Deja vu? Leon Nock briefly reviewed a similar compilation Come Dance With Me! / Come Fly With Me (Essential Jazz Classics) conducted and arranged by Billy May (plus three “bonus” tracks) in April 2022. This partial reissue has three different “bonus” tracks (conducted by Nelson Riddle).

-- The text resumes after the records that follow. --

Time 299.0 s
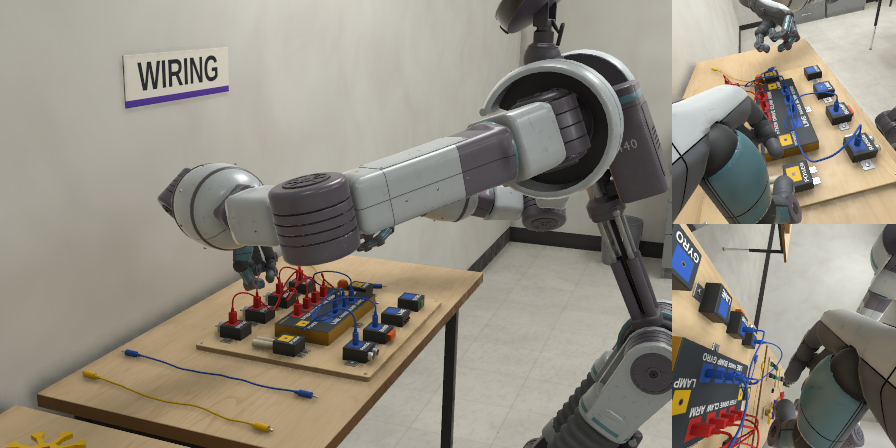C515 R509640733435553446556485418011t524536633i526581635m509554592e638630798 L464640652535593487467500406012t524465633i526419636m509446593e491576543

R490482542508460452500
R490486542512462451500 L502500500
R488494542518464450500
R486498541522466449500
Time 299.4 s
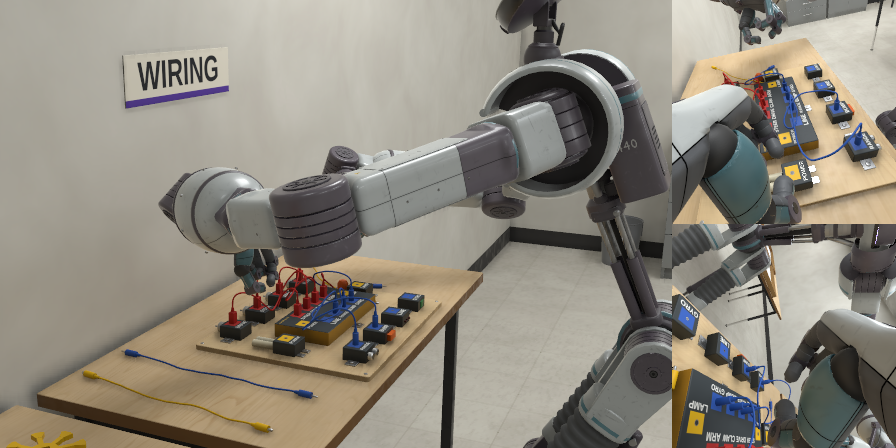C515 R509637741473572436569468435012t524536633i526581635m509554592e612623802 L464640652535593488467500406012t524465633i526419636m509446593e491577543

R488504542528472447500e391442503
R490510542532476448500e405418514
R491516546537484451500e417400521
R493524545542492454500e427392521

Come Fly – Sinatra’s first collaboration with May – still has much to recommend it over 65 years since its first release. It included tongue-in-cheek versions of Isle Of Capri and The Road To Mandalay. The latter title was dropped from UK pressings because of Kipling’s daughter’s objection to the “adapted” lyrics, which include the lines:
By the old Moulmein Pagoda, lookin’ eastward to the sea,
There’s a Burma broad a-settin’, and I know she thinks of me
He told a Melbourne audience in 1959 that the song was taken from Kipling’s poem Mandalay but was deleted from the British LP and replaced by Chicago. “But this is an unusual version, it’s comedic, but it swings, it jumps. I think that Kipling’s sister [sic] was chicken not to let us put it on the record.”

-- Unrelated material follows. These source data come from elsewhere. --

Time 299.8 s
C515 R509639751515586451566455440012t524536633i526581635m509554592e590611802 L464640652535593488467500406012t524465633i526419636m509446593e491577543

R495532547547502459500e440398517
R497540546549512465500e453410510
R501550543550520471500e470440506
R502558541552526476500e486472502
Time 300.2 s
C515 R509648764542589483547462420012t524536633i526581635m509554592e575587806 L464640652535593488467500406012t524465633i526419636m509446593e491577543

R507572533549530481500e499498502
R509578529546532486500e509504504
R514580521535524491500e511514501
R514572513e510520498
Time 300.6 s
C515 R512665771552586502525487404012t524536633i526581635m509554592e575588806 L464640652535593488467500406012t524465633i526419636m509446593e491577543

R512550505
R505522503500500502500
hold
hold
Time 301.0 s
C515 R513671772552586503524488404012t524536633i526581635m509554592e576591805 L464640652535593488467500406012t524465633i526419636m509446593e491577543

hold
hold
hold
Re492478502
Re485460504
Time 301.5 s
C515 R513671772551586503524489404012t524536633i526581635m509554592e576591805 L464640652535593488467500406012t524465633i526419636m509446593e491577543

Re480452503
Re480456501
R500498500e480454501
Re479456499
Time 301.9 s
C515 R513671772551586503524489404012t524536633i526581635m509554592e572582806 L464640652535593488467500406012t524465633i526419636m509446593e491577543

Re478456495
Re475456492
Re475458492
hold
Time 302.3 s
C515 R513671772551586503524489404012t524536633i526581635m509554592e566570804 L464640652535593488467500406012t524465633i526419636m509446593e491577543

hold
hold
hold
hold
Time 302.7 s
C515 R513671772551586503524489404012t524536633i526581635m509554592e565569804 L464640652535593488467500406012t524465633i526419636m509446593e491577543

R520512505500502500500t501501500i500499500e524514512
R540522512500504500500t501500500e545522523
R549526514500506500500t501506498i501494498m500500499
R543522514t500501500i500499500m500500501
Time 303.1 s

The title track has Sinatra at his exhilarating best, with May’s textured backing. On the ballads – Autumn In New York and Moonlight In Vermont, May – famed for his slurping saxophones and screeching brass – demonstrates that he could also write sensitively for strings. Jimmy Van Heusen and Sammy Cahn contributed the opening and closing songs to a studio session that, as Will Friedwald comments, “alternates between stone-hard swingers and lovely and lush romantic pieces . . . tied together by the idea of sighing for exotic lands.”

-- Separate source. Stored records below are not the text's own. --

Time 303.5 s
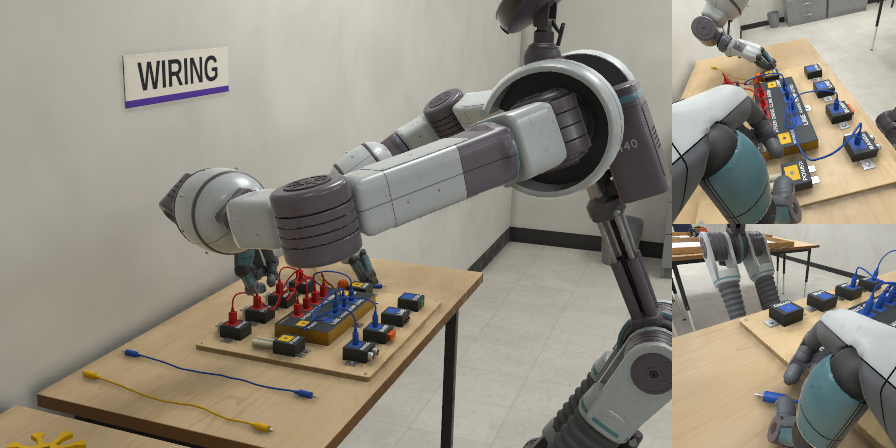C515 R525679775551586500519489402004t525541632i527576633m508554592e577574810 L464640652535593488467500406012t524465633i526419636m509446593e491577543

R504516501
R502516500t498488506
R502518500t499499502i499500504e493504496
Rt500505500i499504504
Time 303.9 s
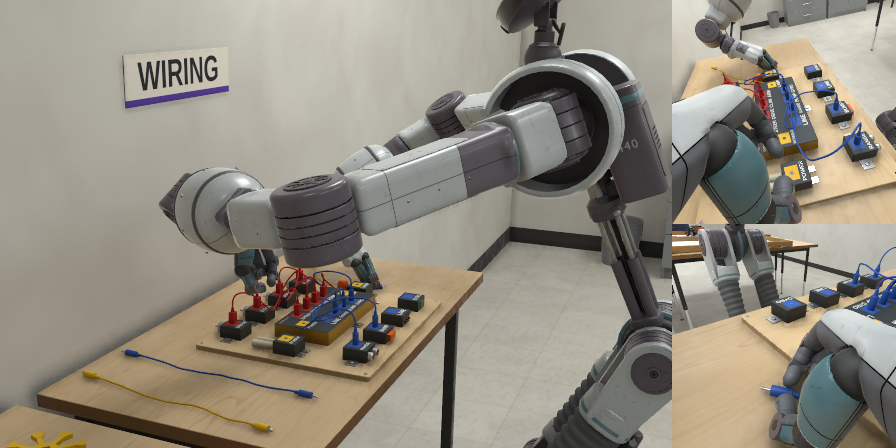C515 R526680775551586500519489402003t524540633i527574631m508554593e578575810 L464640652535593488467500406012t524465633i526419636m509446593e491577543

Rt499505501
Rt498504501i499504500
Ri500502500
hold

Come Dance, an out and out swinger, also continues to delight. May provided the upbeat and immaculately realised charts and Sinatra indulged his increasing habit of changing accepted (if not sacred) lyrics as in Johnny Mercer’s Something’s Gotta Give, substituting “Basie boots” for “dancing boots” and “aw, let’s tear it up” for “something’s gotta give” as the last line.
Suggested sample tracks are Too Close For Comfort and The Song Is You. Drummer Alvin Stoller propels and enhances the proceedings, while Sinatra reveals his developing jazz credentials and gives his new hip/tough guy persona its first real outing. The only justifiable complaint is that these proceedings amount to only half an hour, while the three additional tracks have appeared on other albums, with Nelson Riddle listed as conductor and arranger. South Of The Border, I Love Paris and Chicago replace Nothing In Common; Same Old Song And Dance and How Are Ya Fixed For Love on the EJC Come Dance/Come Fly CD.
“An Appreciation” of Sinatra by Brian Morton and a brief biographical essay by Martha Allen enhance this slightly baffling but rewarding compilation.
Discography
(1) [Come Fly With Me] Come Fly With Me; Around the World; Isle Of Capri; Moonlight In Vermont; Autumn In New York; On The Road To Mandalay; Let’s Get Away From It All; April In Paris; London By Night; Brazil; Blue Hawaii; It’s Nice To Go Trav’ling; [Come Dance With Me] Come Dance With Me; Something’s Gotta Give; Just In Time; Dancing In The Dark; Too Close For Comfort; I Could Have Danced All Night; Saturday Night (Is The Loneliest Night Of The Week); Day In, Day Out; Cheek To Cheek; Baubles, Bangles And Beads; The Song Is You; The Last Dance; (2) South Of The Border; I Love Paris; Chicago (78.53)
(1) Sinatra (v); Bill May (con, arr); Harry “Sweets” Edison, Conrad Gozzo, Frank Beach; John Best (t); Babe Russin, Willie Smith; Joe Cook; Fred Fallensby, Arthur “Skeets” Herfert (s); Ed Kusby, Dick Noel, Tommy Pederson, Bill Schaefer (tb); Al Hendrickson (g); Bill Miller (p); Joe Mondragon (b); Alvin Stoller (d). Los Angeles, October 1957 and December 1958.
(2) Sinatra (v) with orchestra conducted & arranged by Nelson Riddle. KHJ Studios, Hollywood, 30 April 1953; Capitol Tower, Hollywood, 13 April 1960; Los Angeles, 13 August 1957.